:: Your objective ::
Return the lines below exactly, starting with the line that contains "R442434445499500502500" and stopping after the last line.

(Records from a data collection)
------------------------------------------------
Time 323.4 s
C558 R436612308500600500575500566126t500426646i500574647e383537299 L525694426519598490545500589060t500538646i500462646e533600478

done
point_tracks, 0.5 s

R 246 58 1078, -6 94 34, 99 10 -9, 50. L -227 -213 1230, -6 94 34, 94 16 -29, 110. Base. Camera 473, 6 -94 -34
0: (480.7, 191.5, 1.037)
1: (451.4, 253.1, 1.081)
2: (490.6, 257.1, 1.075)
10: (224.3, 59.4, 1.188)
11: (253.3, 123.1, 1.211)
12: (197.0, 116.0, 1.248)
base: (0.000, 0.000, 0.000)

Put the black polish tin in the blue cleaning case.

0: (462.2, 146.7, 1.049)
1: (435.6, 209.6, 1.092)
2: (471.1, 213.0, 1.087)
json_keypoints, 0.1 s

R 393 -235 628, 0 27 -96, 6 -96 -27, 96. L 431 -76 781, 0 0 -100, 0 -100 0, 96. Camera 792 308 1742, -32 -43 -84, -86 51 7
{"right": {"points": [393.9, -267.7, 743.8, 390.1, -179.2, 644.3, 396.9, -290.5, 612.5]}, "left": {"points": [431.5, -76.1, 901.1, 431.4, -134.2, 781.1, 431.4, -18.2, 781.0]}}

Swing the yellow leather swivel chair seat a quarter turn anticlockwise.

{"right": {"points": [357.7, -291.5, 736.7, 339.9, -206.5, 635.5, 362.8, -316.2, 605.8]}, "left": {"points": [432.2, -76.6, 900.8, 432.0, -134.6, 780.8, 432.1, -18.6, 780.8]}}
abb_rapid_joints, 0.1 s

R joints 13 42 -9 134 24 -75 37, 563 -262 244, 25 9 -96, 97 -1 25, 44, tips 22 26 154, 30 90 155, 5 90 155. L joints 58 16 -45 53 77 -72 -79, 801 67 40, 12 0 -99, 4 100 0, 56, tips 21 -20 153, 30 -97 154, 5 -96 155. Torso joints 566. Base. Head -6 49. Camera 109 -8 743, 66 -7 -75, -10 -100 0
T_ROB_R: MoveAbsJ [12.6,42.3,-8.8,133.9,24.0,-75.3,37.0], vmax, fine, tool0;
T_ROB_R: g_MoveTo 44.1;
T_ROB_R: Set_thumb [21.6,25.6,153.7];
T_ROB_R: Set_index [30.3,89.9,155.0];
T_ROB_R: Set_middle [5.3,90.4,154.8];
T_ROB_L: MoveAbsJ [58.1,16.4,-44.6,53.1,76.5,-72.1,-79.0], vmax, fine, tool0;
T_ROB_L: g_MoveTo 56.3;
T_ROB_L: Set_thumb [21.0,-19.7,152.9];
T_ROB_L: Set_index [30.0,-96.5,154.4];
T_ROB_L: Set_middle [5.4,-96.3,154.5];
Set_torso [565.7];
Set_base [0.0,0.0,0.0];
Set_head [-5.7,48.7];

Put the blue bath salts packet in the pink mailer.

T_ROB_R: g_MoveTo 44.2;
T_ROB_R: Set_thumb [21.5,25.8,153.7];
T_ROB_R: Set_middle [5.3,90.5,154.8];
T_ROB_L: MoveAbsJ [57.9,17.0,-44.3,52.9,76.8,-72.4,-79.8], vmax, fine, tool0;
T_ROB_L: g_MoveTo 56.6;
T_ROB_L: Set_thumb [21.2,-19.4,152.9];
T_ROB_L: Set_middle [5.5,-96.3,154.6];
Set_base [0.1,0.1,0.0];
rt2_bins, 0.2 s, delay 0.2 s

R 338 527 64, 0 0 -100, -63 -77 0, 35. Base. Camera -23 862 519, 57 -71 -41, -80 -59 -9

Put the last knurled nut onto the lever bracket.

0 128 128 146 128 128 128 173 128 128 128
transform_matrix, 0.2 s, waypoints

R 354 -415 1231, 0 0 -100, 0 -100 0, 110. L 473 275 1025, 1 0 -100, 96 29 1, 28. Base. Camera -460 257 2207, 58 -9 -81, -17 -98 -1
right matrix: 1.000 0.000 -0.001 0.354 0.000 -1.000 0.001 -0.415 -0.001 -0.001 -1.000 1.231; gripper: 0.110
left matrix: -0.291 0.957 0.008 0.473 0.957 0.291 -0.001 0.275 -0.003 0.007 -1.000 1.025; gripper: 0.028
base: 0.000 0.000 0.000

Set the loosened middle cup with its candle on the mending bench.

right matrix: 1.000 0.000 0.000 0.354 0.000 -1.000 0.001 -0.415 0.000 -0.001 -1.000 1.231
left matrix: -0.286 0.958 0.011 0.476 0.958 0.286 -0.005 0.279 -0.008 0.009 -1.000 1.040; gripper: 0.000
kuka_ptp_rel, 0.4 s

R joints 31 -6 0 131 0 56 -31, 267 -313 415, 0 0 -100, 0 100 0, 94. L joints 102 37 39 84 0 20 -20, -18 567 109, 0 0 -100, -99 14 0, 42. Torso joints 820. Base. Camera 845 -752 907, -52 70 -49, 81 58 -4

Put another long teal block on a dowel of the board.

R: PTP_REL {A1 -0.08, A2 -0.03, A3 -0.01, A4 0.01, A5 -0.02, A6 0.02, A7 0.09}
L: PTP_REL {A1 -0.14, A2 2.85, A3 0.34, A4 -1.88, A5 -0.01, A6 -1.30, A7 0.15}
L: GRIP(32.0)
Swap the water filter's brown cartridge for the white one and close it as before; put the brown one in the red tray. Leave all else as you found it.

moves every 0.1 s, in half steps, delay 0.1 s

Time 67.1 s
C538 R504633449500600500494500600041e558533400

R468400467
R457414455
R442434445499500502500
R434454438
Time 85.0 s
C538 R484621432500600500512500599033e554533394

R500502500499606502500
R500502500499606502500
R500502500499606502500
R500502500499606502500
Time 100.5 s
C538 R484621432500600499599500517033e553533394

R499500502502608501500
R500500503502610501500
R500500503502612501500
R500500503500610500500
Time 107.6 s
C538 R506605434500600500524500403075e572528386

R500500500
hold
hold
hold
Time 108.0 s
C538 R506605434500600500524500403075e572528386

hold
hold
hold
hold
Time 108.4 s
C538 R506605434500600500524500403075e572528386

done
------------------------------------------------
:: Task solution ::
R442434445499500502500
R434454438
Time 85.0 s
C538 R484621432500600500512500599033e554533394

R500502500499606502500
R500502500499606502500
R500502500499606502500
R500502500499606502500
Time 100.5 s
C538 R484621432500600499599500517033e553533394

R499500502502608501500
R500500503502610501500
R500500503502612501500
R500500503500610500500
Time 107.6 s
C538 R506605434500600500524500403075e572528386

R500500500
hold
hold
hold
Time 108.0 s
C538 R506605434500600500524500403075e572528386

hold
hold
hold
hold
Time 108.4 s
C538 R506605434500600500524500403075e572528386

done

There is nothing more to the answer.